Rooster is a former Evel Knievel--type daredevil ("[a]t the Flintock Fair 1981, he died," we're solemnly told), who is maundering through a midlife fug of drink, drugs and the semicontemptuous affection of Flintock's wayward youth (chief among them John Gallagher Jr.'s outward-bound Lee and Mackenzie Crook's frustrated-DJ Ginger). Rooster is also divorced; his ex-wife (Geraldine Hughes) brings their wary six-year-old son by for a custodial visit, but this is one minor whom Rooster cannot draw into temptation.
Butterworth's play unfolds over a single day, at the end of which Rooster is meant to be forcibly evicted from his squat by enraged city officials to make room for a housing development. The three-act story of Rooster's day is a hugely satisfying tapestry woven of anarchic humor and vivid storytelling, told in an earthy, lyrical language that takes flight into the mythic. Butterworth fuses a propulsive, bumptious whole from shaggy-dog stories, town lore, rants, lists, laddish banter, songs and hymns. Besides featuring some of the liveliest stage language in years, the play also puts Broadway's dyed-in-the-wool Anglophilia to the test: It is English to the extreme, proudly regional even by London standards.

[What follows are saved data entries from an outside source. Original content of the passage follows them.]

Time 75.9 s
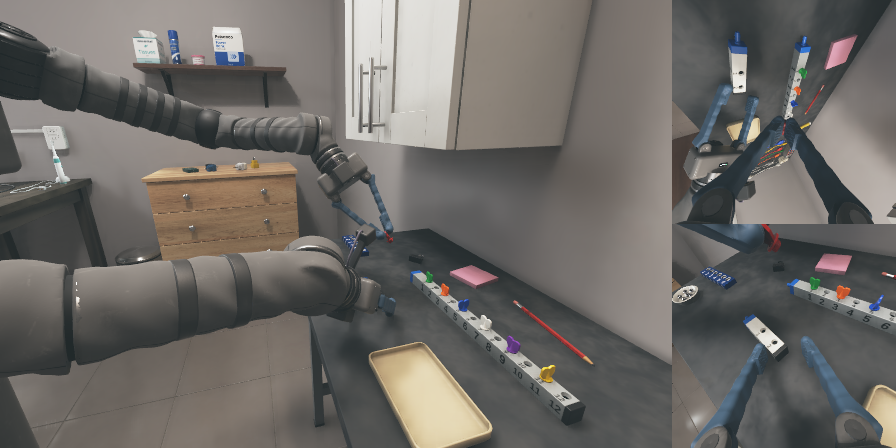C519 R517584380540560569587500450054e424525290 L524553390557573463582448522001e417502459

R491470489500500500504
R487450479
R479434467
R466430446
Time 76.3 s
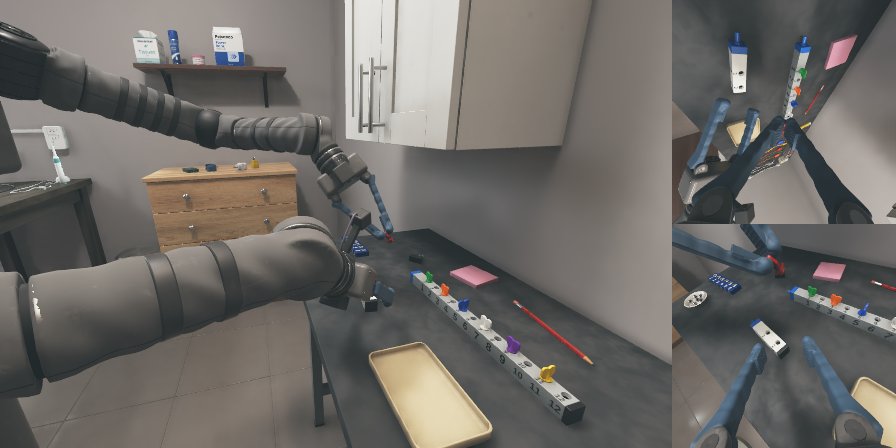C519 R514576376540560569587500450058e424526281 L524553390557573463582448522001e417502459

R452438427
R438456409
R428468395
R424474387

However, if you miss a bit of slang here or a place name there, not to worry: The plot is perfectly straightforward. Moreover, Jerusalem frames arguments that anyone can relate to; it is political in the most basic sense, addressing the struggle between the citizen and the city. Any society in which the most powerful systematically try to strip rights and dignity from the least powerful—and here, I think, we Americans have ceased to hear accents—can appreciate Rooster's fight to keep his scrappy plot of land. But this is a play, not a tract. Rooster is also a monster of appetite and chaos, a pusher, a harmful parent. He is mythic and deathless—or so he says. What's clear is that he uses and is used by the children who flock to him, particularly the 15-year-old Phaedra (Aime-Ffion Edwards), last year's May Queen, who has disappeared, leaving Rooster the prime suspect.

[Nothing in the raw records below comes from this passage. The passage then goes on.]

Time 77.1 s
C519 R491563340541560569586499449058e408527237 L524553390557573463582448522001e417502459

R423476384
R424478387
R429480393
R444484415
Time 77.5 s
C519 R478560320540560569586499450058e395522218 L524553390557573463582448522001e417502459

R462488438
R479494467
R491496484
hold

Ian Rickson's picturesque staging is a model of tightly paced realism, with necessary room for more heightened passages. At three hours, Jerusalem whizzes by, thanks to Butterworth's terrific ear and Rylance's tirelessly inventive turn as a man who seems half mortal, half imp, all theatrical god. And we worship him, even if Flintock's fairies and giants are not native to American soil. For three hours, at least, Jerusalem's "mountain green" and "pleasant pastures" lie in our backyard. Anybody who cares about thrilling, world-class drama must make the pilgrimage.
Music Box Theatre. By Jez Butterworth. Dir. Ian Rickson. With Mark Rylance. 3hrs. Two intermissions.